A proposito di fondi, Soldati ha voluto anche fare chiarezza sul crowfounding lanciato per sostenere la ricerca verso nuove cure, un tentativo per recuperare tempo a dispetto della malattia che corre troppo veloce per pensare di fermarla e lavorare con metodi già conosciuti. Motivo per cui è necessario spiegare per bene cosa stia accadendo, anche al fine di evitare spiacevoli fraintendimenti.
"Ci tengo a spiegare una cosa. Non voglio che si creino incomprensioni. Quando ho aperto il crowfounding, l’ho fatto perché era una richiesta ad amici e conoscenti. Questa cosa è esplosa. Ma io l’ho fatta dopo aver avuto un confronto con la mia referente della Columbia University. Non è che il dottor Schneider ci ha chiesto un milione e mezzo di euro. Lui sta cercando di farci appoggiare da un fondo o una fondazione, perché la fondazione che finanzia il suo studio non accetta pazienti stranieri. Ora non sappiamo se Matteo sia compatibile con gli ASO che hanno a disposizione, perché stanno facendo lo sviluppo del genoma. Quella cura sarebbe gratuita, a nostro carico ci sarebbero solo le spese di viaggio e permanenza, perché nel caso dovremmo rimanere a lungo lì - ha sottolineato la compagna di Materazzi -. Ci siamo mossi con un laboratorio privato, sempre americano, che sta sviluppando un ASO privatamente. I costi sono grosso modo quelli. La cifra è alta, almeno un milione di euro. Noi stiamo cercando di abbreviare i tempi, perché la malattia va così veloce che non sappiamo nemmeno se riusciremo a farla questa cura, che verrebbe portata direttamente in Italia. Ma in quel caso dobbiamo vedere anche la risposta dell’AIFA. Noi siamo impegnati su più fronti e per questo motivo stiamo impegnando i nostri fondi, quindi ci serviva un altro aiuto. La cosa a cui tenevo è che si sapesse che non vogliamo approfittare della situazione".
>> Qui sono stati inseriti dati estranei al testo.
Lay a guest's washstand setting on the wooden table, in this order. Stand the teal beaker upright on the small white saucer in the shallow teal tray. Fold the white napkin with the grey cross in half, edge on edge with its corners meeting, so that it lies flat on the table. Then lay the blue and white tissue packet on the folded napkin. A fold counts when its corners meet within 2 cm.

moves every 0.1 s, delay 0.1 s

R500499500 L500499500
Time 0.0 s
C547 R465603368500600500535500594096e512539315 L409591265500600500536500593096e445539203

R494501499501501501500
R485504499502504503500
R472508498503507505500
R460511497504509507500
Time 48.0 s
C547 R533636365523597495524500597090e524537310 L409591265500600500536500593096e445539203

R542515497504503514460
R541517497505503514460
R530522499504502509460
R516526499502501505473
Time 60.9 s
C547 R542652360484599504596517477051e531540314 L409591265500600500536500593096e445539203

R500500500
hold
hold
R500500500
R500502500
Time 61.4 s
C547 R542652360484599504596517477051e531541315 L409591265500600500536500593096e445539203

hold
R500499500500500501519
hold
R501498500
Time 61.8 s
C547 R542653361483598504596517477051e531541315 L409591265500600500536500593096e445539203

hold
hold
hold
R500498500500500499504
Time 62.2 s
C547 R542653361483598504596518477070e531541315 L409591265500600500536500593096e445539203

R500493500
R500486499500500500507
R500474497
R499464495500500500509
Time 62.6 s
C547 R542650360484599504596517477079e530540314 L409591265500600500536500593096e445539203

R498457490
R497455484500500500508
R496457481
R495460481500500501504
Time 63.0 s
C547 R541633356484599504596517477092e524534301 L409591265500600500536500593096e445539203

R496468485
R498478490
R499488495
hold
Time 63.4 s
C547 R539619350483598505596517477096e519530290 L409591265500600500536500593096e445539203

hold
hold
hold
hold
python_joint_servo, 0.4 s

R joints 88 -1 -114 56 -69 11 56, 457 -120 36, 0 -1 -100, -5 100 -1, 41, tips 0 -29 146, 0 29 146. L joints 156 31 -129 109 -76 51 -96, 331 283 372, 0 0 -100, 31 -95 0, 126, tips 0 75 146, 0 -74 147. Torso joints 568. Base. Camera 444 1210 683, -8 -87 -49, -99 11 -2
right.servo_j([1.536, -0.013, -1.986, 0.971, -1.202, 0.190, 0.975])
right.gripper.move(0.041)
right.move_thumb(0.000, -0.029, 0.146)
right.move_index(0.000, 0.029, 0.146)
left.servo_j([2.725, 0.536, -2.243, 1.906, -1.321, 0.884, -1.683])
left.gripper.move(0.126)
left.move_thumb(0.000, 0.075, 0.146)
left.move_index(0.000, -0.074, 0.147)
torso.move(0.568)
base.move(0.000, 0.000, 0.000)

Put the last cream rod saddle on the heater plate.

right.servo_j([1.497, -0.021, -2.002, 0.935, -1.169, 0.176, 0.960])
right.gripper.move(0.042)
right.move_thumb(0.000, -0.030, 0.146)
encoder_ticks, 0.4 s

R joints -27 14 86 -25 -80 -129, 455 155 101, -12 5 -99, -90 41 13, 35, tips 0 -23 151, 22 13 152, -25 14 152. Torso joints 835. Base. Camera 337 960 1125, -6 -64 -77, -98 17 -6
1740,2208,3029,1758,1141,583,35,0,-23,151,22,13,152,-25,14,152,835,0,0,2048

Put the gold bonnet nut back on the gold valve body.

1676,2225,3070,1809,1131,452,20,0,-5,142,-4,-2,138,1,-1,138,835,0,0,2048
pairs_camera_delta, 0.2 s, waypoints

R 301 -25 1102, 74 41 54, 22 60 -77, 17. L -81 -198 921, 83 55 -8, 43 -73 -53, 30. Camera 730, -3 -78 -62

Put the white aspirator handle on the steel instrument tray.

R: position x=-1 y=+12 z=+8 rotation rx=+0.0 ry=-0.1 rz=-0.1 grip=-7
A questo punto rimane fondamentale il supporto della famiglia, anche del fratello Marco i cui rapporti si sono appianatati dopo la comparsa della malattia tanto da riavvicinarli: "La prima volta che ho rilasciato un’intervista molto lunga ho chiesto di non mettere in evidenza il rapporto tra Matteo e Marco, che era stato un po’ difficile negli anni. Ma non è stato così. La loro famiglia ha avuto diverse disgrazie e quando succedono cose del genere ci sono equilibri particolari, si discute per cose stupide, ci si allontana ma poi ci si riavvicina. Da quando Matteo è malato si sente con il fratello quotidianamente. Il fratello è presente. Così come gli altri fratelli e la sorella".